Правда, наряду с признаками разрушения и развала начинали появляться признаки революционного творчества и организации. Росли политические партии и союзы, росли власть и влияние общественности, завязывались связи между столицами и провинцией, между тылом и фронтом, выдвигались новые административные силы… Но все это было еще так ничтожно перед теми задачами, которые выдвигала жизнь в тылу. Могло ли этого хватить для ведения чудовищной войны? А если нет, то на что можно было надеяться? На союзников? Но Америка тогда еще не вступила в войну. Чего ждать? Такого состояния, когда при малейшем давлении весь фронт покатится назад, как под Стоходом, внося анархию и ужас в тыл страны?

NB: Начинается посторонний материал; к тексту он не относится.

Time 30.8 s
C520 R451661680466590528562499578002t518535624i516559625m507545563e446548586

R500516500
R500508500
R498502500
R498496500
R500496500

Я не знаю, какой ответ на эти сомнения могла дать вся полнота дипломатических и штабных сведений. Комитет этих сведений не имел. И тем более не имели этих сведений массы. Кроме того, в комитете была полная уверенность, что правительство не только не возражает, но даже солидарно с Манифестом и лишь потому не присоединяется к нему, что язык его слишком отличен от обычного языка дипломатии. Поэтому казалось, что концепция Суханова – ценой мира на фронте купить мир внутри страны – была правильной и единственно возможной.
3. Приятие войны
Манифест издан, слово сказано, и «через горы братских трупов, через реки невинной крови и слез, через дымящиеся развалины городов и деревень, через погибшие сокровища культуры» протянута рука к народам всего мира…

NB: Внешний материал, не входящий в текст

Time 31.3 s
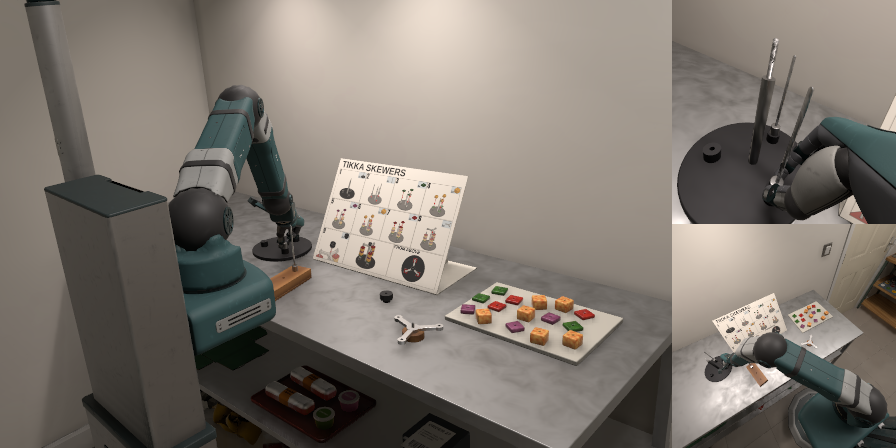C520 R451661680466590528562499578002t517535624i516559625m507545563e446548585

И скоро получен был ответ.
Прежде всего откликнулась союзная демократия. В комитете появились встревоженные лица французских социалистов, Кашена, потом Тома, английского трудовика Гендерсона, итальянских социалистов. И сразу почувствовалось, что для них наш Манифест казался отнюдь не новым словом, а уже давно пройденным этапом, наивностью, о которой трудно серьезно говорить. Они деликатно и вежливо, лавируя между нашей принципиальностью и политической неопытностью, напоминали русской демократии, что на фронте идет война, что увлечение красивыми лозунгами может привести к гибели все завоевания русской революции, что свобода в опасности, что не о мире надо думать, а о войне.
Они привезли с собой настроения уже давно воюющей демократии, они имели уже готовые возражения на все сомнения, ответы на все вопросы. Они заставили и русскую демократию стараться говорить на одном с ними языке. И горячие призывы Тома, чтобы русская армия добилась своего Вальми[46]

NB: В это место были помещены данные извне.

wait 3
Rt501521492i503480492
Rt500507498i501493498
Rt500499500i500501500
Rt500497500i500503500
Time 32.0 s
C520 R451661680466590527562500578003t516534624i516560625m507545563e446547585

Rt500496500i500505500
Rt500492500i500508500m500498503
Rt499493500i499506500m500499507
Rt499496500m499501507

, и рассудительная энергия Гендерсона, внушительной жестикуляцией подкреплявшего доводы о необходимости разгромить Германию, производили свое впечатление. Русская революция, столь нестойкая и примитивная идеологически, уступала перед международным натиском накопившейся вражды, и слова о мире сами собой превращались в слова о войне.Суханов невольно стушевался на четвертый план. Стеклов, единственно владевший свободно, хотя и варварски, французским языком, и тот не упоминал в своих репликах о «Манифесте к народам всего мира». Церетели как-то раз упомянул, что русская интеллигенция настроена циммервальдски, но встретил такие удивленные взгляды со стороны собеседников-иностранцев, что слова завязли на устах.
Трезвостью, реализмом, приводящей в отчаяние практичностью веяло от этих испытанных парламентариев-министров. Да и как не прийти в отчаяние, когда Гендерсон привез русской демократии приглашение на сентябрь на съезд тред-юнионов[47]
, где, между прочим, предполагалось рассмотреть и вопрос о войне… А в комитете далеко не одним большевикам казалось, что в сентябре о войне и помину уже не должно быть! Ясно было, что механизм мирового общественного мнения решительно отказывался следовать за молниеносностью русских событий.Но еще поучительней был отклик, полученный из Германии. Уже в первые дни революции радиотелеграф поймал фразу: «Привет товарищам, ура!»
Было решено, что это, несомненно, отклик германской демократии. Но подтверждений не получилось. Подлинное же мнение большинства германской социал-демократии привез представитель датских социалистов Боргбьерг. Он появился как-то таинственно, произнес небольшую речь с явными недомолвками, потом на неделю куда-то стушевался. Потом явился опять и заявил, что может приблизительно изложить мнение германских социалистов. Но это мнение отнюдь не произвело впечатления ответного рукопожатия, а скорее попытки спекульнуть на русской революции. Германские социалисты отказывались обсуждать вопросы о Польше и Лотарингии. Лишь для Эльзаса соглашались на плебисцит по отдельным общинам…
Выводы из этих посещений иностранцев оказали громадное влияние на русскую демократию. Тем более что значение этих выводов было подчеркнуто и оттенено своими «иностранцами», в особенности Плехановым, который привез иностранные настроения уже, так сказать, переведенными на русский язык, уже примиренными с основами русской идеологии.